Rumänische Hotelfachschülerin

Die Statistik spricht eine deutliche Sprache: Der Anteil der Un- und Angelernten an der Zahl der Arbeitslosen beträgt etwa 50%; die Zahl der Arbeitsplätze für un- und angelernte Erwerbstätige wird bis zum Jahr 2010 um weitere 40% zurückgehen; 80% der im Arbeitsamtsbezirk Nürnberg gemeldeten arbeitslosen Ausländer haben keinen beruflichen Abschluss. Bereits diese wenigen Zahlen waren Grund genug, dass 1999 in Nürnberg der "Ausbildungsring ausländischer Unternehmer e.V.", kurz AAU, gegründet wurde. Sein Ziel: Lehrstellen für ausländische Jugendliche zu schaffen und ausländische Unternehmer zur Ausbildung zu motivieren.

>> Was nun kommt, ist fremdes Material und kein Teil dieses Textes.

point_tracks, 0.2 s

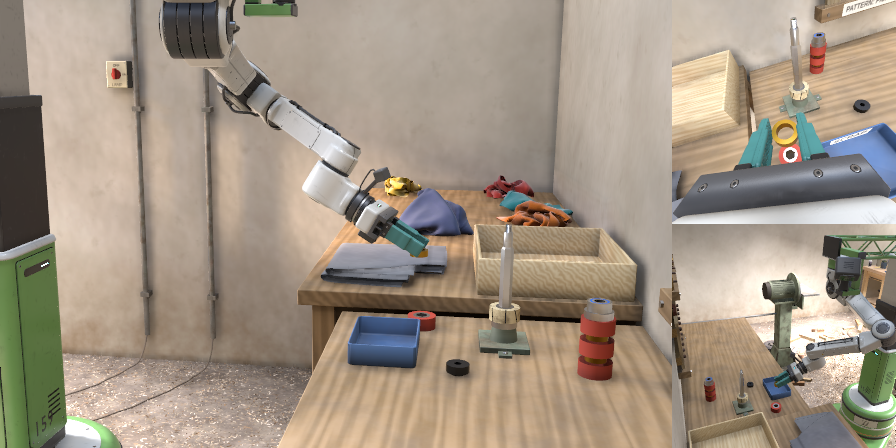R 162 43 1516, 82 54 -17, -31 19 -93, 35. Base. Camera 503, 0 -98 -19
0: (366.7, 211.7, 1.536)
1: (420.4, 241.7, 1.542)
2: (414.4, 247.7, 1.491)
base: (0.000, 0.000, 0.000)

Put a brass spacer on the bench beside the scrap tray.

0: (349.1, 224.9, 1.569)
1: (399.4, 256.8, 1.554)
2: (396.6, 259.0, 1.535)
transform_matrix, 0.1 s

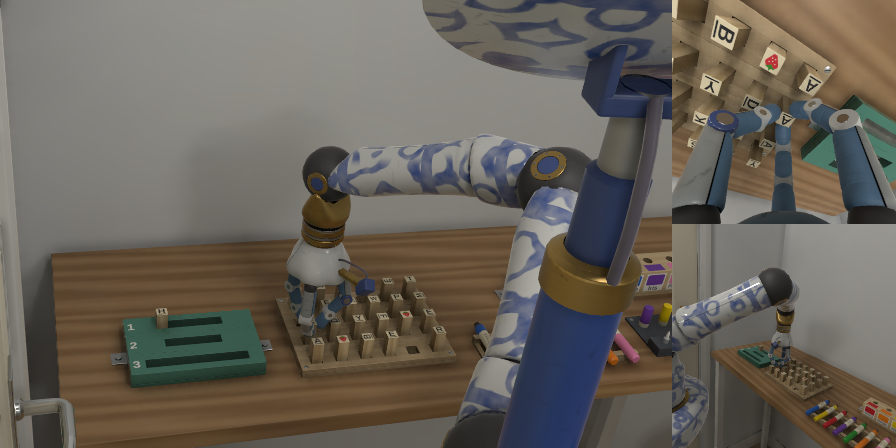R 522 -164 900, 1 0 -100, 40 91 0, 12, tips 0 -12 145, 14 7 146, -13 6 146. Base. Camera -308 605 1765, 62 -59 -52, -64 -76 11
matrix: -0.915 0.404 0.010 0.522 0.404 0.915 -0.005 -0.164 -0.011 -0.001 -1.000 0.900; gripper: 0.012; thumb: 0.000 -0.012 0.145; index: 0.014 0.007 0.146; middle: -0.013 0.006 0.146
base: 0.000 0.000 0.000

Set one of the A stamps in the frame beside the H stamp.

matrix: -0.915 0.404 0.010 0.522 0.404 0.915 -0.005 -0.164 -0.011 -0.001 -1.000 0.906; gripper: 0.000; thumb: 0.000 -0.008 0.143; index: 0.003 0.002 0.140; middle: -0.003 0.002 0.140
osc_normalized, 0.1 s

Einer der beiden Vorstandsvorsitzenden des Vereins, der deutsch-türkische Unternehmer Peter Aladin Dinc erläutert: "Wir haben im Vorstand bekannte Unternehmer, die unsere Vereinsziele allein deshalb bei ihren Landsleuten mit Aussicht auf Erfolg propagieren, weil sie bei ihnen einen guten Ruf genießen. Zudem haben wir in unserer Hauptgeschäftsstelle Azubis aus allen möglichen Ländern - und das schafft in jedem Fall Vertrauen." Da der AAU von Anfang an ausländische Geschäftsleute in seinem Vorstand hatte, verfügte er zum Zeitpunkt seiner Gründung bereits über etwa 20 Ausbildungsplätze. Inzwischen ist deren Zahl auf etwa 80 gestiegen. "Das ist dringend notwendig, denn wir wollen die ausländischen Jugendlichen von der Straße bekommen", sagt Dinc und fügt hinzu: "Zugleich helfen wir so ausländischen Unternehmen, ihre eigenen Fachkräfte auszubilden, damit sie den Bestand ihres Betriebs sichern können." Der AAU betreut in erster Linie Jugendliche, die es auf dem freiem Markt schwer haben, etwa Türkinnen mit Kopftuch oder Schulabgänger mit schlechten Deutschkenntnissen. Dinc: "Es gibt aber auch ausländische Jugendliche mit sehr guten Schulabschlüssen, die einfach keine Chance bekommen, weil deutsche Unternehmer öfters deutsche Bewerber vorziehen. Wir können jetzt auch diesen jungen Leuten eine Chance geben. Einige von ihnen würde ich in meinem Betrieb mit Kusshand als Mitarbeiter begrüßen."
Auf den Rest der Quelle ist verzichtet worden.